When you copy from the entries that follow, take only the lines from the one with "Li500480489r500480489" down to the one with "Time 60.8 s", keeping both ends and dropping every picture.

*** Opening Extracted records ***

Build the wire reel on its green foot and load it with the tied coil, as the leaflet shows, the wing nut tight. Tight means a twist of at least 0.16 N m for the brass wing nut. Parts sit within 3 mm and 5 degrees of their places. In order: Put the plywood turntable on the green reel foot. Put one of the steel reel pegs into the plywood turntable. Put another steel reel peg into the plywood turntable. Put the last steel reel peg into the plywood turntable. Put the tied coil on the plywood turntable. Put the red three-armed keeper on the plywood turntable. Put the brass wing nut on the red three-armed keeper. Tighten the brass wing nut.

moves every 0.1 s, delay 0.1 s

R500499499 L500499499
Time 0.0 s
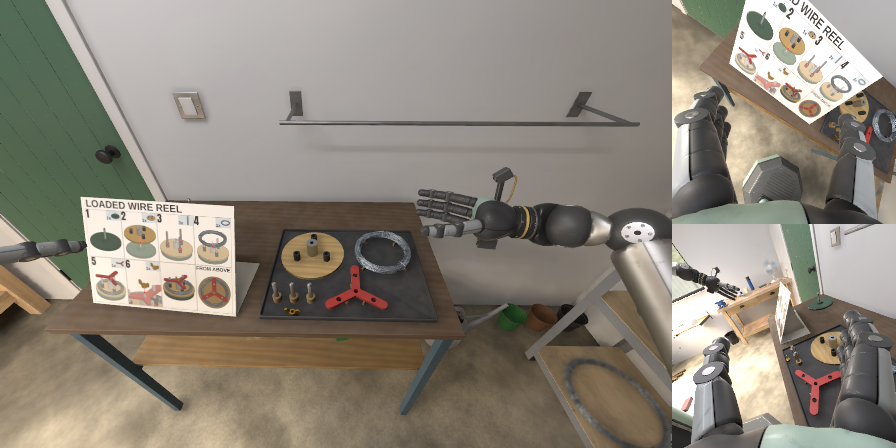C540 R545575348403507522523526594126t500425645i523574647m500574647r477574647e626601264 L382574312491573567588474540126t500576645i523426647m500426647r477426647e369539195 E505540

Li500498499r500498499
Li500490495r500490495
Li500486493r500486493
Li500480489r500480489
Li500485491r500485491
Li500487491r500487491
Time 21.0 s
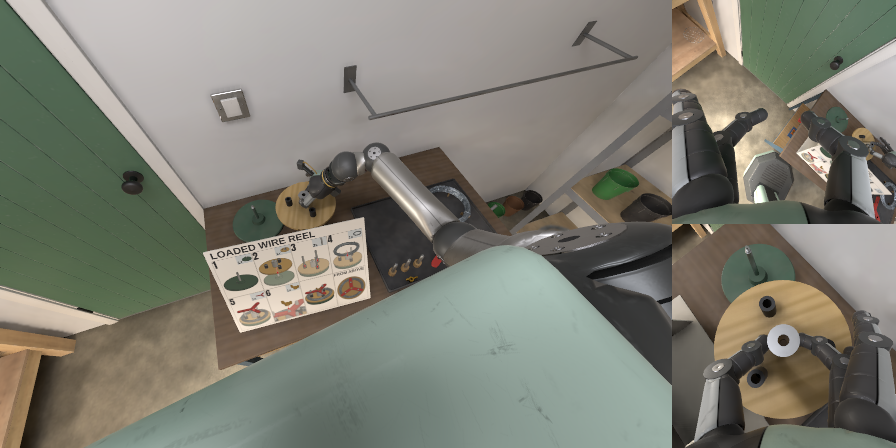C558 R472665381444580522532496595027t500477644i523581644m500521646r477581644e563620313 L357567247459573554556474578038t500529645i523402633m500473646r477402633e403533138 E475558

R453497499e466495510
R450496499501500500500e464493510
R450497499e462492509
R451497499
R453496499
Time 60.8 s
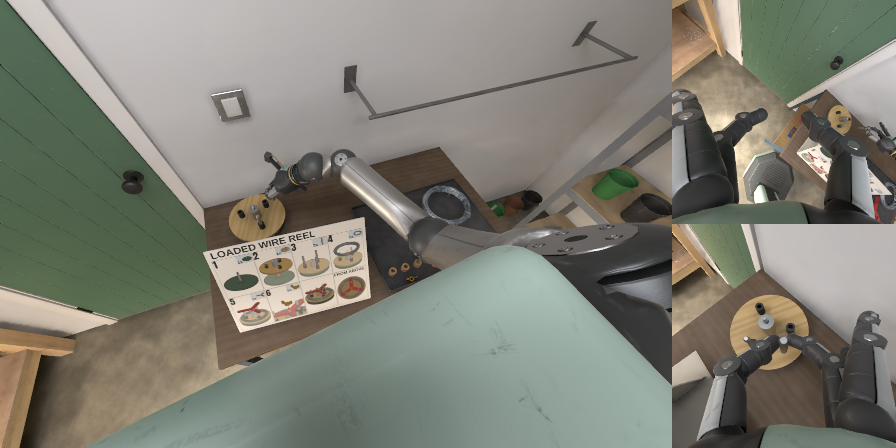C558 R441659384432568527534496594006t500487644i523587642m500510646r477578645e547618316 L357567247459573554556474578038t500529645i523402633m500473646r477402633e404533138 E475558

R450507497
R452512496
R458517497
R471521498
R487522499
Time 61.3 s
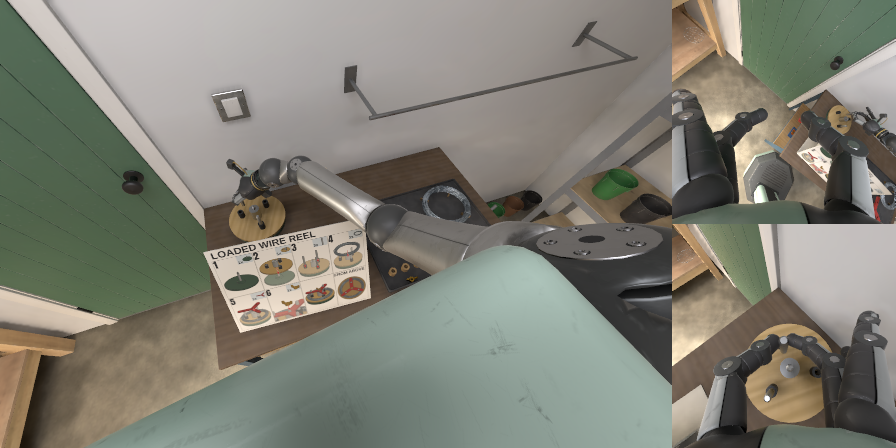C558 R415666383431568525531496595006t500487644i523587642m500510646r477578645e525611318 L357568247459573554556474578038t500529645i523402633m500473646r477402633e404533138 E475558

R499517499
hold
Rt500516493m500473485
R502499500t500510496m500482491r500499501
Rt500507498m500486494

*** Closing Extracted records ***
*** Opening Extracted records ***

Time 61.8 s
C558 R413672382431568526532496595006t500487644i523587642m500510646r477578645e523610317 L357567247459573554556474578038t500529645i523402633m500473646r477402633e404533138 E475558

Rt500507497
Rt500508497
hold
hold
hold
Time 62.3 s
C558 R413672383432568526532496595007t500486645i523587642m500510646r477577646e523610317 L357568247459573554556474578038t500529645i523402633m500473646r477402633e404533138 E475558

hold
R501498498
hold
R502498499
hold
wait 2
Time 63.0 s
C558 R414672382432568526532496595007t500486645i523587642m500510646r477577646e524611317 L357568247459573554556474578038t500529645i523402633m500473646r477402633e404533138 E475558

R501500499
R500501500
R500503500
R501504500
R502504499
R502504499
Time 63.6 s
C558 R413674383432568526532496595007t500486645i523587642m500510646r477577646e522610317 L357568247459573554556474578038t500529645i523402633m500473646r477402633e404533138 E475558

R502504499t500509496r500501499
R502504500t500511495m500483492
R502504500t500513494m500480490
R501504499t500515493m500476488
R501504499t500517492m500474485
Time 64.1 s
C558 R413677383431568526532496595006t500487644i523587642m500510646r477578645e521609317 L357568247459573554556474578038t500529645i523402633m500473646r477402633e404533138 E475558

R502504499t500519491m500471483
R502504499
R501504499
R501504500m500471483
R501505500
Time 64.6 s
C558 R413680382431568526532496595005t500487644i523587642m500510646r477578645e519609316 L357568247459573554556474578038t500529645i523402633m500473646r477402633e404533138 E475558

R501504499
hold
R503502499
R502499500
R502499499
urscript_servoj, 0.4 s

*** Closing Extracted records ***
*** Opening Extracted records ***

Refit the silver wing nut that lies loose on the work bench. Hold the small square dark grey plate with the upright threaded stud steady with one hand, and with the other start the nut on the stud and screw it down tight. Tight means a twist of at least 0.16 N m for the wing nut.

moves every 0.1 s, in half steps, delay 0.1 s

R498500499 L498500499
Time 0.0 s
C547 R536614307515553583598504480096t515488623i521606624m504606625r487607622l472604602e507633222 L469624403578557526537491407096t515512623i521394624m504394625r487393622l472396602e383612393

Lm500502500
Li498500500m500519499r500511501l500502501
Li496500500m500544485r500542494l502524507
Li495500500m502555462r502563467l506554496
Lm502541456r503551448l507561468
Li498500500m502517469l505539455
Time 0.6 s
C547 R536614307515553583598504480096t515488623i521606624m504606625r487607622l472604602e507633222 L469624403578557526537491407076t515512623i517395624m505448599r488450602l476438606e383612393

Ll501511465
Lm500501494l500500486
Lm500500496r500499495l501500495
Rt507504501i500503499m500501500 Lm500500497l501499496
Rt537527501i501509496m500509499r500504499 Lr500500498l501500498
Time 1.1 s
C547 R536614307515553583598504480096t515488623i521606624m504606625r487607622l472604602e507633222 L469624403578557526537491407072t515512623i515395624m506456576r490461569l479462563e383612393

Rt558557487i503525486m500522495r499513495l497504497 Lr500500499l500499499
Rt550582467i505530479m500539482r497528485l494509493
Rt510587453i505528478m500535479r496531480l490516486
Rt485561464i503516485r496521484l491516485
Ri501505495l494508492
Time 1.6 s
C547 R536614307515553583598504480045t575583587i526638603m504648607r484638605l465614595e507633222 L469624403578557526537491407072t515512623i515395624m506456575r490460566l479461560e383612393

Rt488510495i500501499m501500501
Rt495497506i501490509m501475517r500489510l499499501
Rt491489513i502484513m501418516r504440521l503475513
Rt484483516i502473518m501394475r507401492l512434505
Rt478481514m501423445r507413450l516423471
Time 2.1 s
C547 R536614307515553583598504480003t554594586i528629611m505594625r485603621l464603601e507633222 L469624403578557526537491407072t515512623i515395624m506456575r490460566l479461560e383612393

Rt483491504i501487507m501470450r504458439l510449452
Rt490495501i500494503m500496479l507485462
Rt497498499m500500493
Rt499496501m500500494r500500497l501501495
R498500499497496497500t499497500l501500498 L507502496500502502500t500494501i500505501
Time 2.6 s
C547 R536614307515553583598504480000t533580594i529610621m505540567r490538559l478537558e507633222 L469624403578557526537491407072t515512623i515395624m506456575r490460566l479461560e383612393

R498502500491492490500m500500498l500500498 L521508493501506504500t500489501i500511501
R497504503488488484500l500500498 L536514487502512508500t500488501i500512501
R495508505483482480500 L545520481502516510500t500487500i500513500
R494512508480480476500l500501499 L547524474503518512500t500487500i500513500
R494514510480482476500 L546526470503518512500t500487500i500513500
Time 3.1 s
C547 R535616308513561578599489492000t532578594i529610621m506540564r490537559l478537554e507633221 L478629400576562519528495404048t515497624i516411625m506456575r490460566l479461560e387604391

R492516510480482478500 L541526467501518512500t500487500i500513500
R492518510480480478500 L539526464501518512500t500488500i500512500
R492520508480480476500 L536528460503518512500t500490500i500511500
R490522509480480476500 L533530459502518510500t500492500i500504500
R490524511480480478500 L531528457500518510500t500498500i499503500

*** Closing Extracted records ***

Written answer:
Li500480489r500480489
Li500485491r500485491
Li500487491r500487491
Time 21.0 s
C558 R472665381444580522532496595027t500477644i523581644m500521646r477581644e563620313 L357567247459573554556474578038t500529645i523402633m500473646r477402633e403533138 E475558

R453497499e466495510
R450496499501500500500e464493510
R450497499e462492509
R451497499
R453496499
Time 60.8 s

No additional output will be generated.